【ソウル聯合ニュース】韓国の朴振(パク・ジン)外交部長官が18日、韓日外相会談のため日本へ出発した。出国前に「日本で林芳正外相と会談し、両国間の懸案と相互の関心事に対し踏み込んで議論する」と記者団に述べた後、「軍事情報包括保護協定(GSOMIA)を含め、さまざまな懸案について総合的に話し合う予定だ」と補足した。

 韓国の尹錫悦(ユン・ソクヨル)政権発足後、韓日外相会談の開催は初めて。朴氏のGSOMIAへの言及は、この問題と日本の対韓輸出規制問題を同時に解決したい考えを示したものといえる。
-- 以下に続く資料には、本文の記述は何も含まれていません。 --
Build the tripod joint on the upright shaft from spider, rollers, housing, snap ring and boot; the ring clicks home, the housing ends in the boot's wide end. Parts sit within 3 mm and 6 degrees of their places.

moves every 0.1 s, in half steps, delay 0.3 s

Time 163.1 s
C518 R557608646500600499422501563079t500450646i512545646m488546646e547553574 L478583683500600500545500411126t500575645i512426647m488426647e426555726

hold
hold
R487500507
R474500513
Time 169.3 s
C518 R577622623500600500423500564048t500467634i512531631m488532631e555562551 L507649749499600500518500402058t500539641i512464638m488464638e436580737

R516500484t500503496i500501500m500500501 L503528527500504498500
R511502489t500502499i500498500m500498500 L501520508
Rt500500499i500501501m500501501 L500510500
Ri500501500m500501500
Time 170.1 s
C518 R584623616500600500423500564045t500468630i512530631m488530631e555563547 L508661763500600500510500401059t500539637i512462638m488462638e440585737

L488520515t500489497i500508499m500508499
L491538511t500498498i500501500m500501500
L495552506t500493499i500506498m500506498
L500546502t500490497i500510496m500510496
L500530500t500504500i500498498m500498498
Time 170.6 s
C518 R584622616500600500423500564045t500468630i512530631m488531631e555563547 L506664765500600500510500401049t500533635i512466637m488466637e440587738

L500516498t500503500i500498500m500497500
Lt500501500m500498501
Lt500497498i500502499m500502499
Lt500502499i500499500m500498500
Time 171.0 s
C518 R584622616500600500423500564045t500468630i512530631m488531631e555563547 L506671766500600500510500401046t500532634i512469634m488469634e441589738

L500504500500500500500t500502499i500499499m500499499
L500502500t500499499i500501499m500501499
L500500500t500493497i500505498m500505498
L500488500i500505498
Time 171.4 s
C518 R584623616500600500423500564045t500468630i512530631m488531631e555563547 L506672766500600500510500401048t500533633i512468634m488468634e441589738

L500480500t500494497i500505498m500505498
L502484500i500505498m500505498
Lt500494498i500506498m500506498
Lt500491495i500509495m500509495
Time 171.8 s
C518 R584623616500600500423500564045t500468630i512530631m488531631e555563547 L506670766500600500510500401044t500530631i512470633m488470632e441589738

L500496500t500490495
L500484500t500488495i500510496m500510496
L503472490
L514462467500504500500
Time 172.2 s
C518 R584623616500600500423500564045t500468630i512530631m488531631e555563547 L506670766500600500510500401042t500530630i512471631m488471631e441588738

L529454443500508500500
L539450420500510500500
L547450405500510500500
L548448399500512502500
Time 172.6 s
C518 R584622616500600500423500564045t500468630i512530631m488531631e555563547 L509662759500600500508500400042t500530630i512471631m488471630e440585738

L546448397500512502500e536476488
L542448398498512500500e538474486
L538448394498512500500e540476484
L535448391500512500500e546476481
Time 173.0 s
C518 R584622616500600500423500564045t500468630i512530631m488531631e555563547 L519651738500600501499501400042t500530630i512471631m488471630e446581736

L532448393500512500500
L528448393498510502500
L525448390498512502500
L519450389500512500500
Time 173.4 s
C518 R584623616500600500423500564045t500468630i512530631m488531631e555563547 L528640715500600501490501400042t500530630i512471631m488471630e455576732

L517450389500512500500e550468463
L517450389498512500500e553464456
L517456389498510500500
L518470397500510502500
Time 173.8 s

 韓日間のGSOMIAは韓米日3カ国の安全保障協力の実質的な土台の一つだが、韓国は日本の対韓輸出規制に対抗し2019年8月に日本側にGSOMIAの破棄を通告した。米国の要求などを受けて同年11月に通告の効力を停止させたものの、GSOMIAが完全な状態で運用されているとは言い難いとの声も上がっている。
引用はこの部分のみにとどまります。